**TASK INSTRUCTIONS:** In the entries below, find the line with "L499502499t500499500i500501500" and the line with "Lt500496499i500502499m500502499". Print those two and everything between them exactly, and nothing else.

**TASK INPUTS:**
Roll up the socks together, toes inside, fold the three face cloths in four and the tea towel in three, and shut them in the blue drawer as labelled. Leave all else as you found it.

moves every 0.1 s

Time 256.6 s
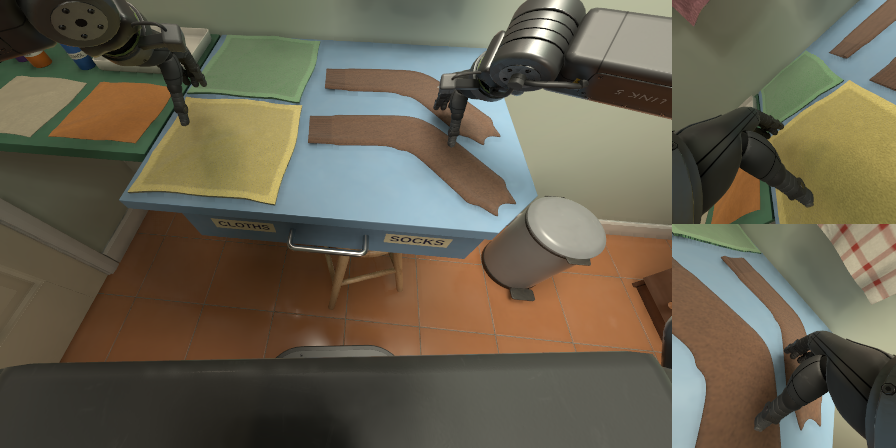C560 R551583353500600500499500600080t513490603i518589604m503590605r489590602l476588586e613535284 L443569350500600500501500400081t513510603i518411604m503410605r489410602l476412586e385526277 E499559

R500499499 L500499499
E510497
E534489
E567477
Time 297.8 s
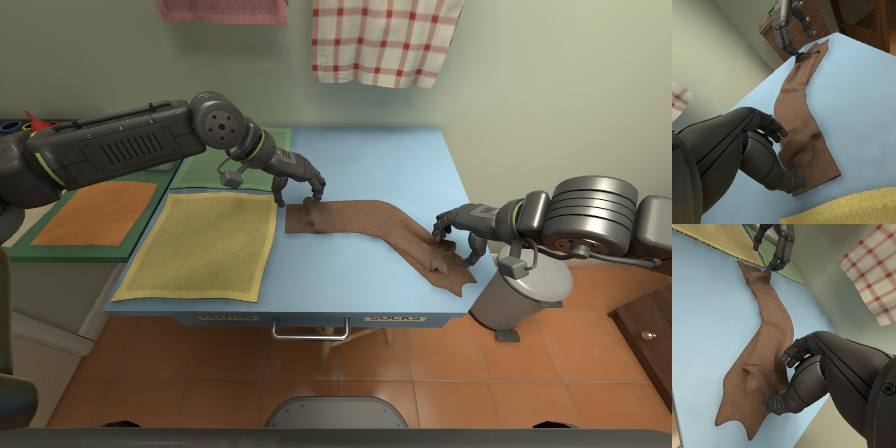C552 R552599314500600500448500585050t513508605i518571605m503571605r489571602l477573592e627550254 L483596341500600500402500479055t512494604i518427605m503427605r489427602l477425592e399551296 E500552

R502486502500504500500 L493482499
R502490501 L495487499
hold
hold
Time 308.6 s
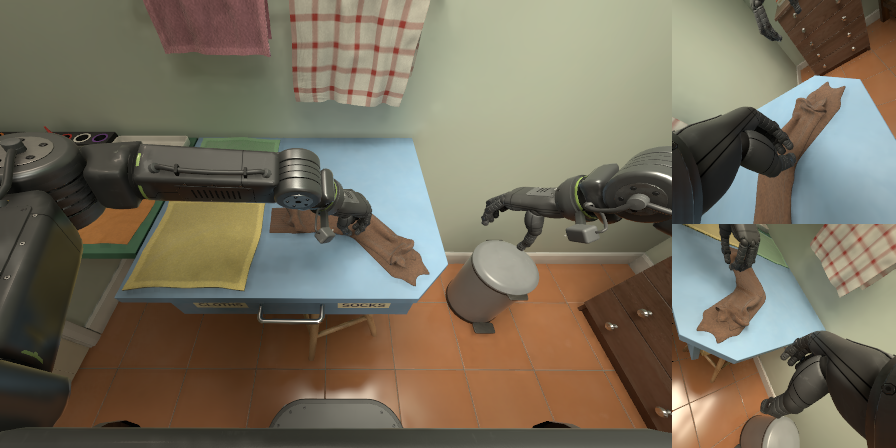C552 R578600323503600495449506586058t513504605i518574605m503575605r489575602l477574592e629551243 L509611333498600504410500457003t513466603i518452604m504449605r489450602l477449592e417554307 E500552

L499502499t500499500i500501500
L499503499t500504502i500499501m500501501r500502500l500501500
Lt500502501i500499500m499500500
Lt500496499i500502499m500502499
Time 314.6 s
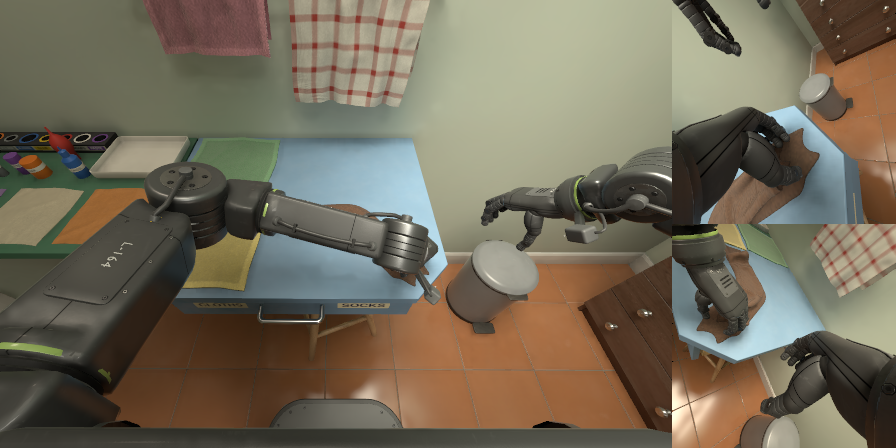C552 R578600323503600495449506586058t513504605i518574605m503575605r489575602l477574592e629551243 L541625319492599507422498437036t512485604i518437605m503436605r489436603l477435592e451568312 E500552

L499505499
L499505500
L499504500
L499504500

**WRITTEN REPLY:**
L499502499t500499500i500501500
L499503499t500504502i500499501m500501501r500502500l500501500
Lt500502501i500499500m499500500
Lt500496499i500502499m500502499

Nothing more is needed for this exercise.